Still, if the Southampton route doesn't permit standard European rolling stock at full axle loading, what is the benefit of being able to move an electrified freight train all the way to the Midland freight terminals? Can it possibly convert any more truck traffic to rail?
 #1067635  by george matthews
 
Still, if the Southampton route doesn't permit standard European rolling stock at full axle loading, what is the benefit of being able to move an electrified freight train all the way to the Midland freight terminals? Can it possibly convert any more truck traffic to rail?
In the last five years or so the Southampton route has been cleared for the largest modern containers. This includes rebuilding over-bridges and enlarging the three tunnels. On the whole I think they will have allowed space for overhead wires - I think all new developments on the railways allow for wires when rebuilding bridges.

The main aim of getting more containers on to trains is to reduce road lorry traffic. This is already a busy freight route but there are slots for more trains. The passenger route is already up to about 90mph using the third rail. I would think changing to the wires will increase capacity on the route by allowing higher speeds. I often pass along this route and the existing speeds are quite satisfactory but increase to 110 would be nice. However, this route from Waterloo will not need real High Speed.
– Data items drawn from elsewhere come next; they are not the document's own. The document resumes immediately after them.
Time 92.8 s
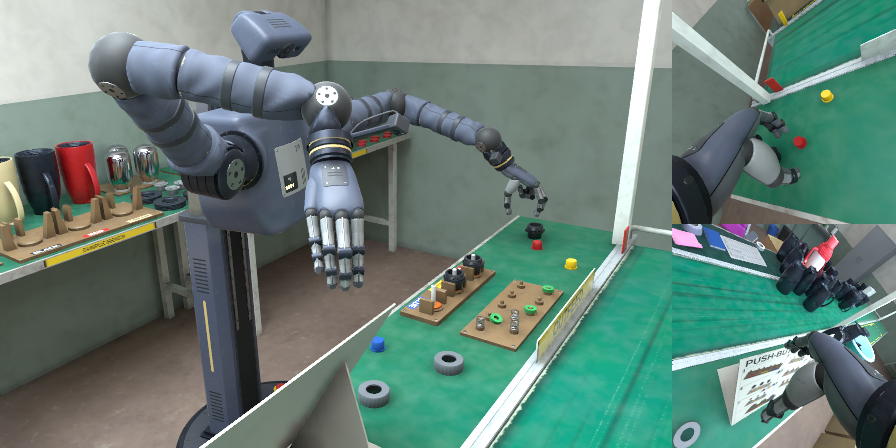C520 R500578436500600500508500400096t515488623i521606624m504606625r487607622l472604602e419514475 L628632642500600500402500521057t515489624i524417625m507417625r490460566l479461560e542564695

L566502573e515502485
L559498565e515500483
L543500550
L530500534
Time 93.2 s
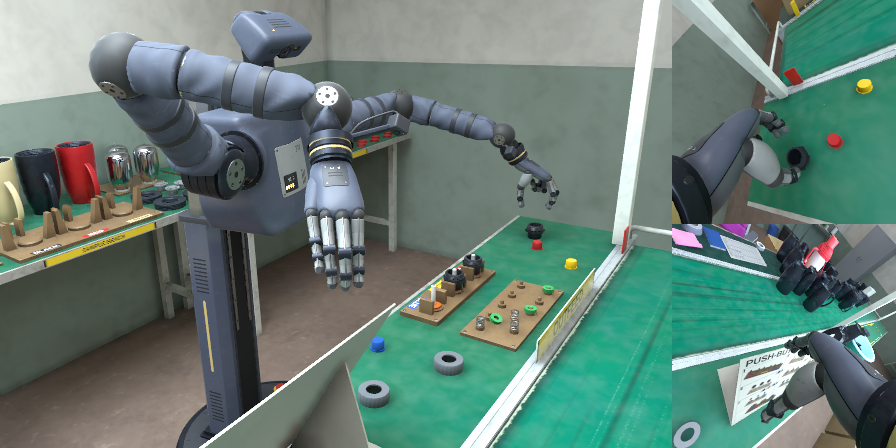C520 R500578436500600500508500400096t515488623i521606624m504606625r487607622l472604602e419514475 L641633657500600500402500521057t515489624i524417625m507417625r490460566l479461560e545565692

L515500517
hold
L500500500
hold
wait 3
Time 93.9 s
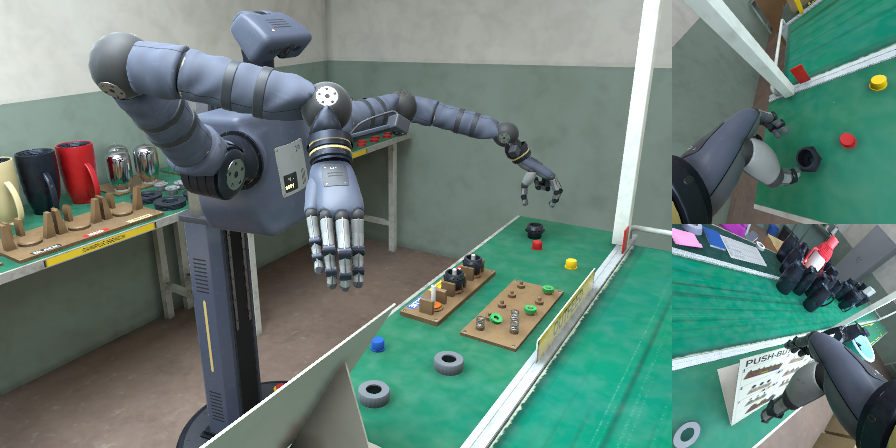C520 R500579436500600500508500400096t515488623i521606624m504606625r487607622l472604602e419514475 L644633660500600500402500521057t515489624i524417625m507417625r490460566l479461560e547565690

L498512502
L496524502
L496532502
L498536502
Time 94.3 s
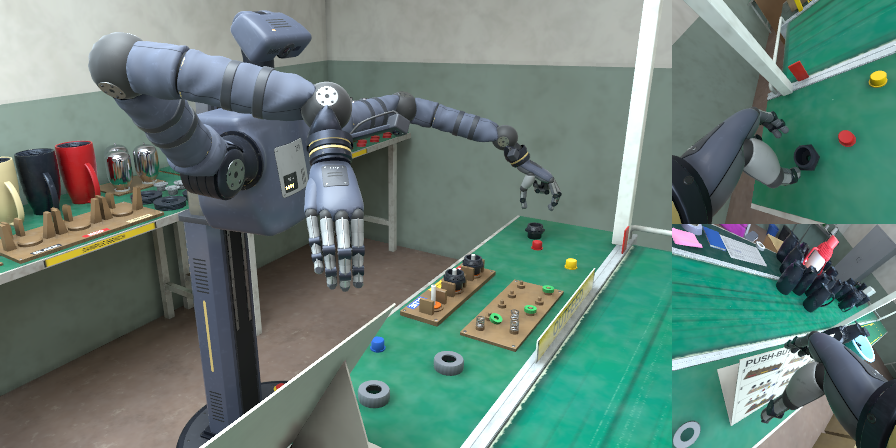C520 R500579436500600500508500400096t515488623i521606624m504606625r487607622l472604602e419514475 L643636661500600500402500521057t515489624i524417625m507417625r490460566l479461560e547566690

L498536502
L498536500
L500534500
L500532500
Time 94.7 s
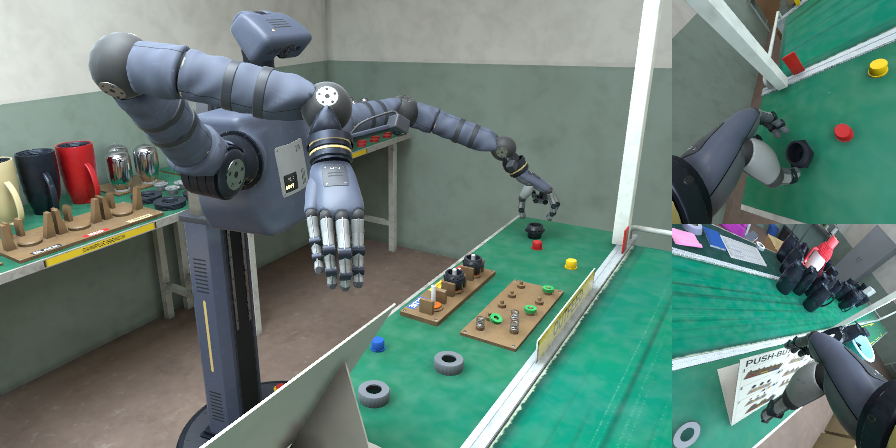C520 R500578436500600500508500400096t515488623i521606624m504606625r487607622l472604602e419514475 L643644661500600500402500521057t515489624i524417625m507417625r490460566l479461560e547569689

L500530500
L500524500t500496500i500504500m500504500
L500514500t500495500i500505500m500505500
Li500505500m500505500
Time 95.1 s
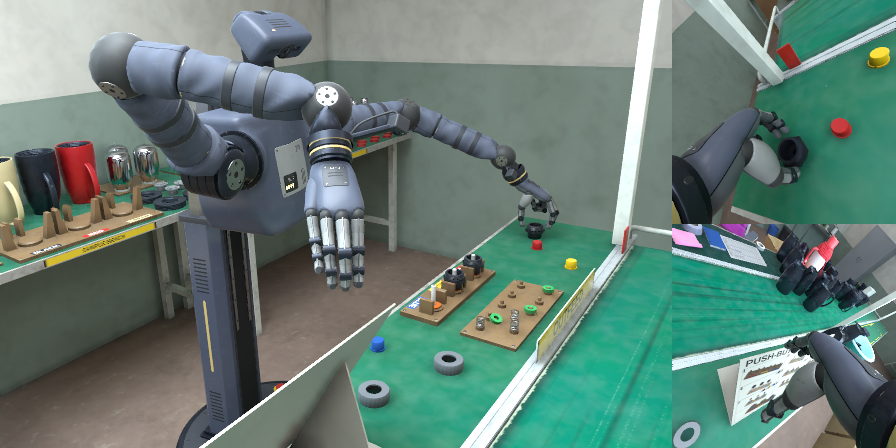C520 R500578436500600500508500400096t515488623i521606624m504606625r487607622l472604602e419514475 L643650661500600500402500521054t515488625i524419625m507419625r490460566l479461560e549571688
As to full UIC gauge this will only be needed from the Tunnel. Trains will go to a transfer point in East London - Dagenham, probably. What chance is there of a full scale line to the North? There was a plan to build a line via the former Great Central route. A private consortium claimed it would need no public money but the Labour government withheld support and its plans never got to Parliament. The later Deputy PM John Prescott was enthusiastic about in 1995 when I heard him lecture on it at a Party Conference. That route will no longer be available when HS2 is built. Will HS2 take any freight? On the whole I doubt it, even at night as I assume they will use French practice and do maintenance at night. But we shall see.